1-(1-naphthylmethyl)-piperazine Inhibition assay successfully rules out efflux pump overexpression in Acinetobacter baumannii.

BACKGROUND

Antimicrobial resistance (AMR) in Enterococcus faecium, Staphylococcus aureus, Klebsiella pneumoniae, Acinetobacter baumannii, Pseudomonas aeruginosa, and Enterobacter spp. (ESKAPE pathogens), notably in carbapenem-resistant Acinetobacter baumannii, is a pressing global health concern, contributing to significant AMR-associated mortality. Efflux pump overexpression plays a crucial role in the multidrug resistance (MDR) of A. baumannii, but the identification of efflux-overexpressing strains remains challenging.

METHODS AND RESULTS

We evaluated the performance of an efflux pump inhibition assay in comparison with RT-qPCR, to assess efflux pump overexpression in a collection of clinical A. baumannii strains. Sixty MDR strains and a wild one were analyzed. The inhibition assay was positive for 34 and negative for 27 strains, respectively. Results were in agreement with RT-qPCR in 67.2% of the tested strains (39/58). Cohen's kappa showed a fair agreement between inhibition assay and RT-qPCR (Cohen's kappa = 0.37). Inhibition by 1-(1-NaphthylMethyl)-Piperazine (NMP), but not by Phenylalanine-Arginine-β-Naphthylamide (PaβN), was in moderate agreement with RT-qPCR (Cohen's kappa = 0.41). Furthermore, gpi alleles were associated with efflux pump overexpression (p = 0.03), suggesting potential links between genetic diversity and efflux pump overexpression.
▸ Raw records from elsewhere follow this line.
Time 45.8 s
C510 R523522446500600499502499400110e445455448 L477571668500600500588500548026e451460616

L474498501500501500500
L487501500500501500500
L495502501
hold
RT-qPCR showed a significant efflux pump overexpression for 4 (16.7%) out of 24 inhibition assay negative strains.

CONCLUSIONS

Our findings support the ability to reliably rule out efflux pump overexpression in A. baumannii strains displaying a negative result with an inhibition test relying on NMP. However, confirmatory analyses are necessary for strains that test positive.